Phase 1 uses path potential until $M$ paths found. Phase 2 adds salience feedback. Phase 3 evaluates diversity, path count, and salience plateau for termination.

TIDE: Total Interconnected Degree Exploration

Avoids dense clusters by looking at total neighbourhood connectivity. A node surrounded by other well-connected nodes gets deferred; a node in a quiet corner of the graph gets explored first.

$$\pi_{\text{TIDE}}(v) = \deg(v) + \sum_{w \in N(v)} \deg(w)$$

Related to EDGE but uses raw degree sums rather than entropy.

LACE: Local Affinity-Computed Exploration

Explores towards nodes that are most similar to what the frontier has already seen. If a candidate node shares many neighbours with the explored region, it gets priority — building outward from a coherent core.

$$\pi_{\text{LACE}}(v) = 1 - \overline{\text{MI}}(v, \text{frontier})$$

Related to HAE but uses MI to visited nodes rather than type entropy.

WARP: Weighted Adjacent Reachability Priority

Aggressively prioritises nodes that look like they will connect two search frontiers, regardless of their degree. If a node's neighbours have been visited by another seed's search, it gets top priority.

$$\pi_{\text{WARP}}(v) = \frac{1}{1 + \text{bridge}(v)}$$

Related to PIPE but omits the degree numerator, making it more aggressive at prioritising bridge nodes.

FUSE: Fused Utility-Salience Exploration

Balances two signals simultaneously: how connected a node is (degree) and how strongly it relates to the explored region (MI). The weight $w$ controls the trade-off — at $w=0$ it behaves like DOME, at $w=1$ it behaves like LACE.

$$\pi_{\text{FUSE}}(v) = (1 - w) \cdot \deg(v) + w \cdot (1 - \overline{\text{MI}})$$

Related to SAGE but uses continuous blending rather than two-phase transition.

SIFT: Salience-Informed Frontier Threshold

Acts as a gate: nodes with MI above a threshold get MI-based priority (explore the promising ones); nodes below the threshold get deferred with a large degree-based penalty (ignore the unpromising ones). A binary version of REACH's continuous approach.

$$ \pi_{\text{SIFT}}(v) = \begin{cases} 1 - \overline{\text{MI}} & \text{if } \overline{\text{MI}} \geq \tau \ \deg(v) + 100 & \text{otherwise} \end{cases} $$

Related to REACH but uses a hard threshold instead of continuous MI-weighted priority.
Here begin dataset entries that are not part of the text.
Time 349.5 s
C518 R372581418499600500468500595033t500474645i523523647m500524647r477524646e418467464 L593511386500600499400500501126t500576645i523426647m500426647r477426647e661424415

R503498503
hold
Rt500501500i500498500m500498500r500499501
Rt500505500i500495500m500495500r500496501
FLUX: Flexible Local Utility Crossover

Adapts its strategy to the local topology of each node. In dense regions it uses low-degree-first exploration (like EDGE); near frontier boundaries it uses bridge detection (like PIPE); in sparse regions it falls back to degree ordering (like DOME). Different parts of the graph are explored with different strategies simultaneously.

Related to MAZE but adapts spatially (per-node) rather than temporally (per-phase).

Exploration Baselines

| Algorithm | Priority Function | Description | | --------------------- | ------------------------------ | ------------------------------------------ | | BFS | Discovery order (FIFO) | Standard breadth-first search | | DFS | Negative iteration (LIFO) | Depth-first exploration | | Frontier-Balanced | Round-robin across frontiers | Fair inter-frontier distribution | | Random Priority | Seeded hash (FNV-1a) | Null hypothesis baseline | | k-Hop | BFS with depth limit $k$ | Fixed-depth ego-network extraction | | Random Walk | Stochastic neighbour selection | Random walk with restart ($\alpha = 0.15$) |

Path Ranking: PARSE

Path Aggregation Ranked by Salience Estimation (PARSE) ranks discovered paths by asking "how consistently strong is every edge along this path?" It uses the geometric mean of per-edge MI scores, which means one weak link drags down the entire path — unlike arithmetic mean where a strong edge can compensate for a weak one. A 10-hop path with consistently good edges scores the same as a 2-hop path with equally good edges.

$$M(P) = \exp\left( \frac{1}{k} \sum_{i=1}^{k} \log I(u_i, v_i) \right)$$

where $k$ is path length (number of edges) and $I(u_i, v_i)$ is the per-edge MI score from any variant below.

MI Variants

MI variants answer the question "how strongly are two connected nodes related?" Each measures the overlap between their neighbourhoods, then optionally weights by structural properties like density, degree rarity, clustering, or entity type. PARSE uses these as per-edge scores in its geometric mean.

Jaccard (baseline)

What fraction of combined neighbours do two nodes share? If Alice and Bob know 3 of the same people out of 10 total acquaintances between them, their Jaccard score is 0.3.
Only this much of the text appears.